Scientific First: Human Skin Cells Transformed Into 'Young,' Beating Heart Cells

"...the equivalent to the stage his heart cells were in when he was just born."

In a breakthrough for regenerative medicine, scientists have taken skin cells from elderly patients with damaged hearts and made them into heart cells as new and young as those that would have been present when the patient was born.

(Related: 'Human body parts store': Lab growing synthetic parts for transplant)

The Guardian reports the team at the Technion-Israel Institute of Technology took skin cells from a 61 and 51-year-0ld patient -- both of whom had suffered heart attacks -- and "infected" the cells with a virus that had genes for pluripotency, or a state of cells that are undifferentiated. From there the cells were developed into heart cells. The other genes and virus that were inserted into what had once been skin cells were removed.

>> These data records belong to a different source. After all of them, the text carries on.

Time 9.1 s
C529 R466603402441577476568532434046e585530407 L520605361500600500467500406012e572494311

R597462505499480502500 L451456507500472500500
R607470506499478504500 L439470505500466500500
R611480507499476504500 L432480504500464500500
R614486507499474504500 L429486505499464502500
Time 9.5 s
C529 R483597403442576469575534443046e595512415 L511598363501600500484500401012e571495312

These new cells were tested by putting them into rat hearts. Researchers found they beat in time with the rat's own cells, showing that an improvement in heart function could occur with these new cells. Researchers told the Guardian if they beat irregularly with the other heart cells, no improvement would be seen and an arrhythmia could result.

(Related: FDA using 'interstate commerce' to regulate your stem cells as a drug)

Watch the heart cells beat in a video here.

The Guardian has more from the researchers on the value of this study:

"We have shown that it's possible to take skin cells from an elderly patient with advanced heart failure and end up with his own beating cells in a laboratory dish that are healthy and young – the equivalent to the stage his heart cells were in when he was just born," said Lior Gepstein, a cardiologist at Technion-Israel Institute of Technology in Haifa.

[...]

"More people are surviving following a heart attack than ever before and therefore the number of people living with a damaged heart and heart failure is increasing," said Nicholas Mills, a consultant cardiologist at Edinburgh University. "Unfortunately, the body has only very limited capacity to repair the heart following a heart attack. There is therefore an urgent need to develop effective and safe treatments to regenerate the heart."

"This technology needs to be refined before it can be used for the treatment of patients with heart failure, but these findings are encouraging and take us a step closer to our goal of identifying an effective means of repairing the heart and limiting the consequences of heart failure," he added.

Fox News explains that since these "human-induced pluripotent stem cells" are taken from the patient's own body, there is less of a risk for rejection.

Although encouraged by what they have found, it could still be upwards of a decade before this treatment would be available to the public. Among the tests for safety and efficacy, the Guardian reports other concerns include reprogramming cells resulting in tumors. It also states that developments would need to be made to mass produce cells in this manner since since about 1 billion cells are damaged in a heart attack. Gepstein told Fox that the human heart has about 4 billion cells in total.

This research was published in the European Heart Journal.